La Russia sembra soccombere e Marc Gasol col suo jumper dalla lunetta regala +9 (60-69) ai suoi ma ecco la prepotente reazione degli uomini di Blatt che piano pianino rosicchiano punti fino ad impattare a quota 73-73 con la tripla di Khryapa a 61″; Fernandez sbaglia la tripla del sorpasso a 39″, la Spagna si addormenta clamorosamente nel rientrare e Ponkrashov pesca da solo Mozgov che schiaccia per il +2 (75-73) a 18″!
La Spagna va da Pau Gasol che d’esperienza si compra un prezioso fallo con soli 5″ sul tabellone, i problemi col cronometro e il time-out russo condizionano l’ala dei Lakers che fa un sanguinoso 1/2 dalla lunetta.

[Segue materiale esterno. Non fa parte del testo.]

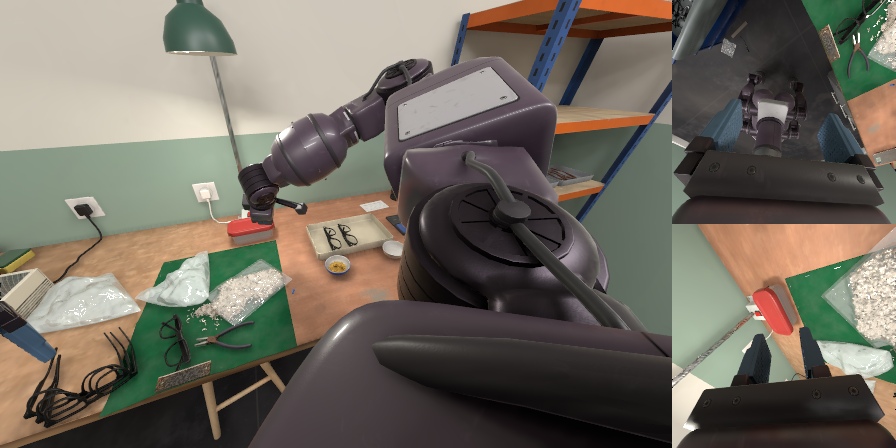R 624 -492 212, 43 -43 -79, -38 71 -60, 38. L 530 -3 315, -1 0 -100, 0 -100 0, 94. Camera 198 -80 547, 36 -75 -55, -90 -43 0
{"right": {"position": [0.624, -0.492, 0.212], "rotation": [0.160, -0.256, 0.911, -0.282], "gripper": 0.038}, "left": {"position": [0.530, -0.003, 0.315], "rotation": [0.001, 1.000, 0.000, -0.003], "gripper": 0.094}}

Fridzon non trema dalla linea della carità e nella sua ultima chance gli iberici combinano un pasticcio lasciando la palla a Marc Gasol dopo la rimessa e la Russia rimane imbattuta
(-Gio-) 

MVP: Aston Ponkrahov (RUS), 14 punti (4/5, 2/3 da 3), 1 rimbalzo, 8 assist, 2 perse

Cina – Brasile 59-98
CHI: Jianghua 10, Zhu 13
BRA: Barbosa 13, Splitter 12, Marquinhos 14, Giovannoni 13

La partita tra Cina e Brasile dura solo i primi 10′ del primo quarto dive i sud-americani hanno archiviato la solita disordinata Cina; la banda di Magnano gioca una prima frazione strepitosa tirando 5/7 da 3 e andando a guidare 9-25 dopo la prima sirena!
Nel 2° la Cina almeno si fa notare ma all’intervallo il tabellone luminoso recita +21 Brasile (21-42) reo di aver tirato col 43% dal campo (17/39) contro il desolante 26% (7/26) dei cinesi.
La ripresa sarà un garbage-time di 20′ (anche il +42 per i Brasile sul 50-92) che regalerà i Quarti di Finale proprio ai verdi-oro.
(-F.M.B-) 

MVP: Leandro Barbosa (BRA) 13 punti (1/4, 3/5, 2/2), 1 rimbalzo, 1 assist

Regno Unito – Australia 75-106
UK: Freeland 16, Clark 14
AUS: Mills 39, Ingles 11, Andersen 13, Baynes 10

Grande partenza dei britannici che malgrado i soliti disastri riescono a chiudere avanti 25-18 il 1° quarto grazie a due bombe consecutive di Dan Clark in chiusura di frazione, l’entusiasmo di Team UK stavolta non si spegne grazie alle giocate di Luol Deng e all’energia di Mensah-Bonsu, a 3’25” dall’intervallo Sullivan prima realizza uno scriteriato jumper allo scadere dei 24″e successivamente Reinking trova la tripla per il massimo vantaggio UK sul 42-28, il tutto con un’Australia e un David Andersen spenti. Negli ultimi 2′ i Boomers riescono a ricucire lo svantaggio sul 46-36.
Ad inizio 3° Team UK piazza subito un 5-0 che vale il +15 (51-36) poi però è black-out totale per gli uomini di Finch: spaventoso break di 24-4 guidato da Mills (12 punti nel periodo) e Australia avanti 55-60 a 3’15 dalla sirena del 3° il quale vedrà proprio gli uomini di Brown chiuderlo avanti 60-66 (14-30 il parziale della frazione)!
Nel 4° periodo Team UK scompare, l’Australia decide di scappare via mettendo su un pazzesco parziale di 18-0 volando sul +24 (60-84) con i padroni di casa che di fatto dicono addio all’ultima speranza di lottare per il 4° posto, ormai ipotecato dal paese dell’Oceania con Mills che batte il record di punti segnati da Melo e AK47: 39 a referto!
(-F.M.B-)  

MVP: Patty Mills (AUS), 39 punti (9/15, 5/7, 6/6), 5 rimbalzi (4 off), 2 assist, 1 recupero, 4 perse

CLASSIFICA

F.M.B

Una vita passata nello sport specialmente nel mondo della pallacanestro, praticamente appassionato di tutti gli sport con una predilezione per quelli Made In USA. Non ho una squadra NBA preferita, tendo a simpatizzare quelli snobbati/odiati dalla comunità o i casi patologici, in NFL invece vi basti sapere TB12. Nickname: F.M.B

  • max

    suicidio spagna direi più che altro::)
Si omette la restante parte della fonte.